Trefwoorden topografie, landmeetkunde, geodesie, planimetrie, altimetrie
Doelstellingen 1. Grondige studie van methoden die toelaten, aan de hand van hoogtemetingen, afstandsbepalingen, verticale en horizontale hoekmetingen, terreinpunten geometrisch te situeren.
2. Ontwikkelen van vaardigheden m.b.t. de regeling, de opstelling en het gebruik van topografische instrumenten voor toepassingen in de bouwkunde, de wegenbouw en de waterbouwkunde.
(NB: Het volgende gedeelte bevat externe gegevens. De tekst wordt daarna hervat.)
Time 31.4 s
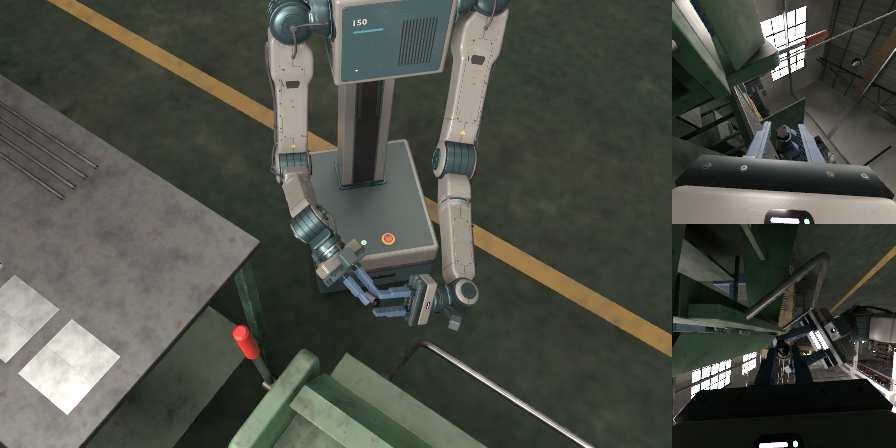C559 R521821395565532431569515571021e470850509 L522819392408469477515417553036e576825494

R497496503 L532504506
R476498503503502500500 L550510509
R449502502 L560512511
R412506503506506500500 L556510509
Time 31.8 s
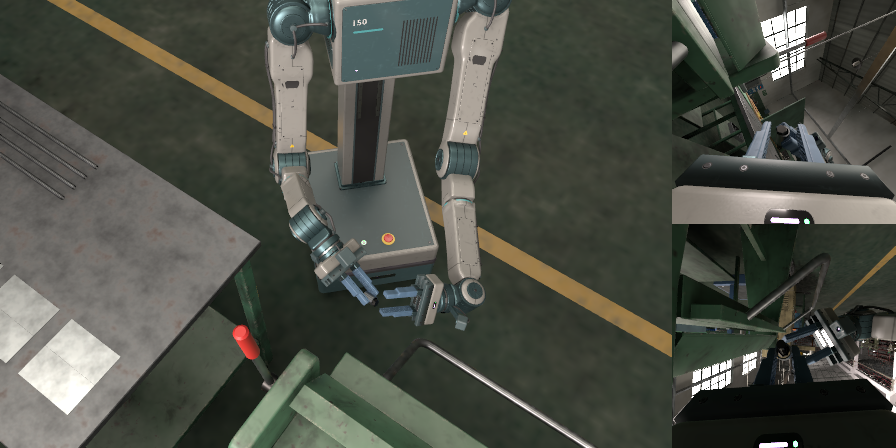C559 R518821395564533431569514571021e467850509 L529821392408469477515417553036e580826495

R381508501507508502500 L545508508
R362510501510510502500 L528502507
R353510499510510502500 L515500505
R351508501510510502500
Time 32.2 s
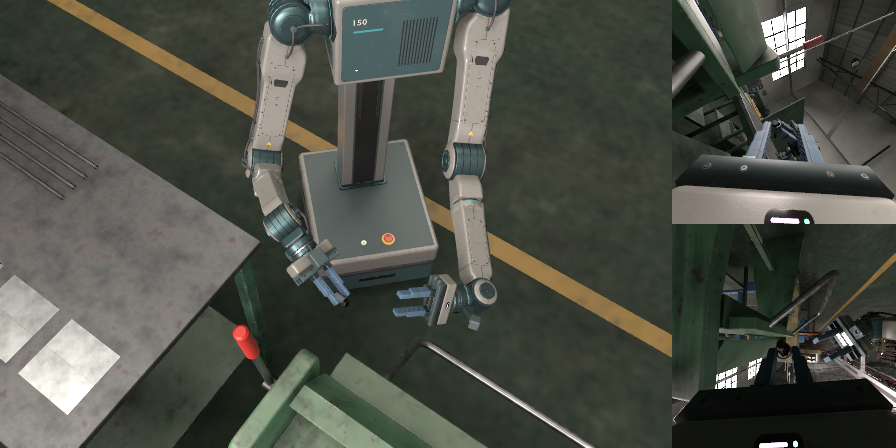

3. Inzicht verwerven in de relatie tussen de gebruikte instrumenten en de toegepaste meet- en rekentechnieken enerzijds, en de te verwachten nauwkeurigheid van de coördinatering en de cartering anderzijds.
Leerinhoud A. THEORIE
I. INLEIDENDE BEGRIPPEN: topografie, geodesie, fotogrammetrie, foto-interpretatie, cartografie.
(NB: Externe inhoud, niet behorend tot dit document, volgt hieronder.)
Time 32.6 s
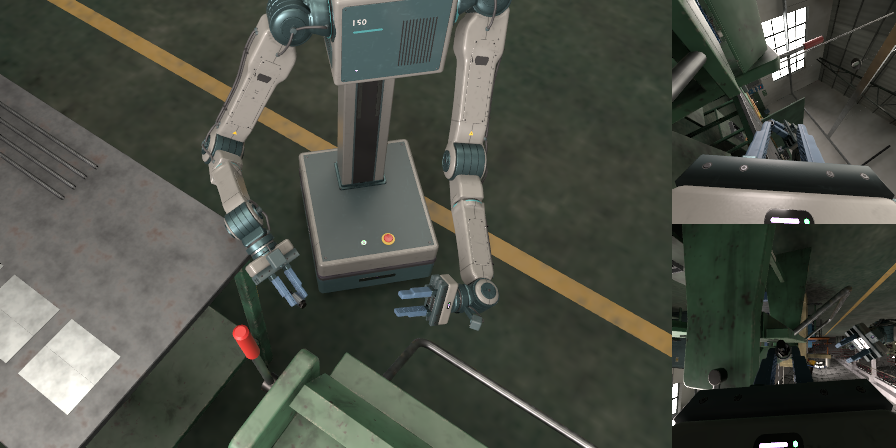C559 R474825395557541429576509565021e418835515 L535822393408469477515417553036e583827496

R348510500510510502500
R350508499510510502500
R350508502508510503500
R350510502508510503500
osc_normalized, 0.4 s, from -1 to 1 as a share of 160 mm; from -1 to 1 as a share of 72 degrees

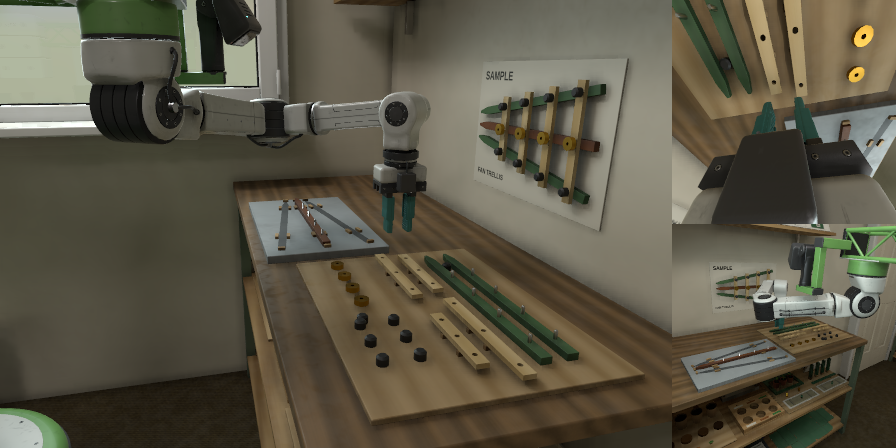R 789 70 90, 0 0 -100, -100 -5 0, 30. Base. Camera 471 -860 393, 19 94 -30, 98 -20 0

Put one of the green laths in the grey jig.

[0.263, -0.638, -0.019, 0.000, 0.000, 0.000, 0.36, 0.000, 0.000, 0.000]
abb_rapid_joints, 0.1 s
II. FOUTENTHEORIE: grove, systematische, periodische en toevallige fouten. Verdeling der statistische fouten, kwadratisch middelbare fout, nauwkeurigheidscriterium, enkelvoudige en samengestelde waarnemingen, waarnemingen met ongelijke gewichten.
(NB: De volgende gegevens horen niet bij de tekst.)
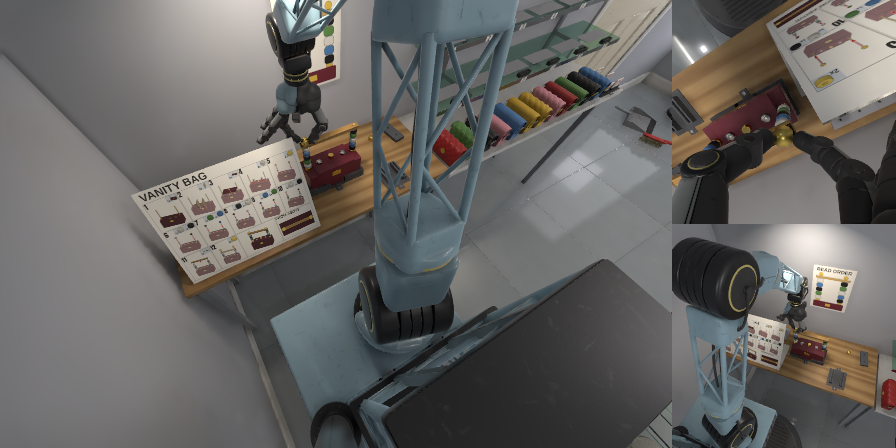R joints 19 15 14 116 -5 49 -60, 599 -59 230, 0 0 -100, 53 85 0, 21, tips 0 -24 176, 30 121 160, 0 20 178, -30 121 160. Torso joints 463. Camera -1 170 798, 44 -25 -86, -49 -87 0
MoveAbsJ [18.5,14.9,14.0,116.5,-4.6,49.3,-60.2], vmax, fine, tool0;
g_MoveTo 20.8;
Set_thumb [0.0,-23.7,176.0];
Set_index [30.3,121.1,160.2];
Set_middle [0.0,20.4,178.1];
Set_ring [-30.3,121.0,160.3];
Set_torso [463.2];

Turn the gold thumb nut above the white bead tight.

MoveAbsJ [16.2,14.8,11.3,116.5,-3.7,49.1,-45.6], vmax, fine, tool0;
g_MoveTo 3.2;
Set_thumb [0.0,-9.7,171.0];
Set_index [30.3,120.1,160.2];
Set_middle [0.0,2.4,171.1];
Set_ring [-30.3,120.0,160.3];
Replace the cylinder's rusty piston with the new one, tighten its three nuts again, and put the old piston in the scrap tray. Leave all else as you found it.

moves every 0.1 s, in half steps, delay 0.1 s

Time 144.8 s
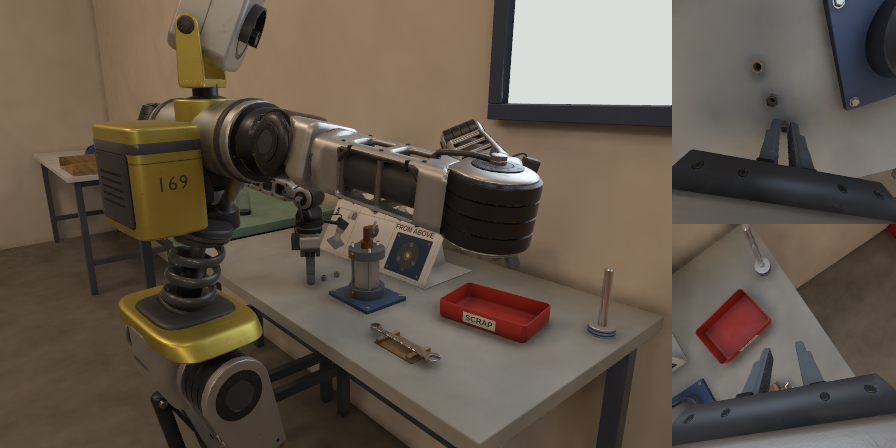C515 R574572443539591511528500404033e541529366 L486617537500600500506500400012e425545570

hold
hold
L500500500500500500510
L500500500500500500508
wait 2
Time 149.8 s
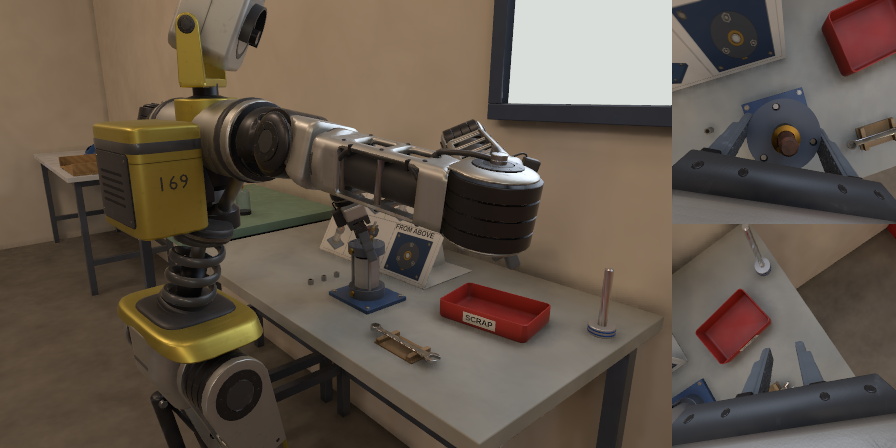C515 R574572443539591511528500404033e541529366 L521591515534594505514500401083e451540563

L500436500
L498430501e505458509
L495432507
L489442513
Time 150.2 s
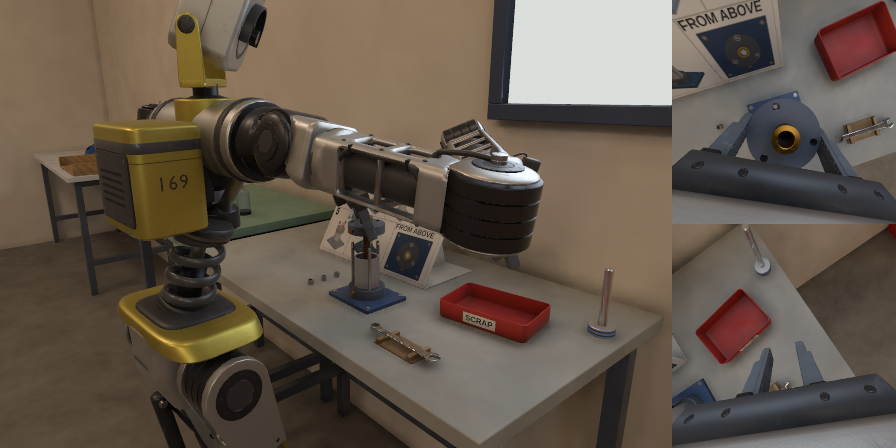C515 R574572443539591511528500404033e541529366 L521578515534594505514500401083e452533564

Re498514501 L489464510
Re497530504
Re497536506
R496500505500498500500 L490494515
III. MEET- EN VEREFFENINGSMETHODEN:
1. PLANIMETRIE: Algemeen beginsel, meetkundige grondslag, fundamentele formules voor coördinatering, invloed aardkromming op lengte- en hoekmetingen. Triangulatie, polygonatie, voorwaartse en achterwaartse insnijding, poolcoördinatenmethode en meetlijnmethode. Vereffeningsmethoden en voorwaarden voor toepasbaarheid. Planimetrisch net van België.
2. ALTIMETRIE: Niveaus, waterpasinstrumenten: opbouw, opstelling en regeling van de toestellen, geometrische en trigonometrische waterpassing, controles, foutenberekening en vereffening. Altimetrisch net van België. Rijkswaterpassing. Barometrische hoogtemeting.
3. HOEKMETINGEN: Hoekmeetinstrumenten: opbouw, opstelling en regeling voor gebruik. Horizontale hoekmeting: reïteratie- en repetitiemethode - procedures - registers - sluitfouten - toleranties - vereffening. Rondmeting.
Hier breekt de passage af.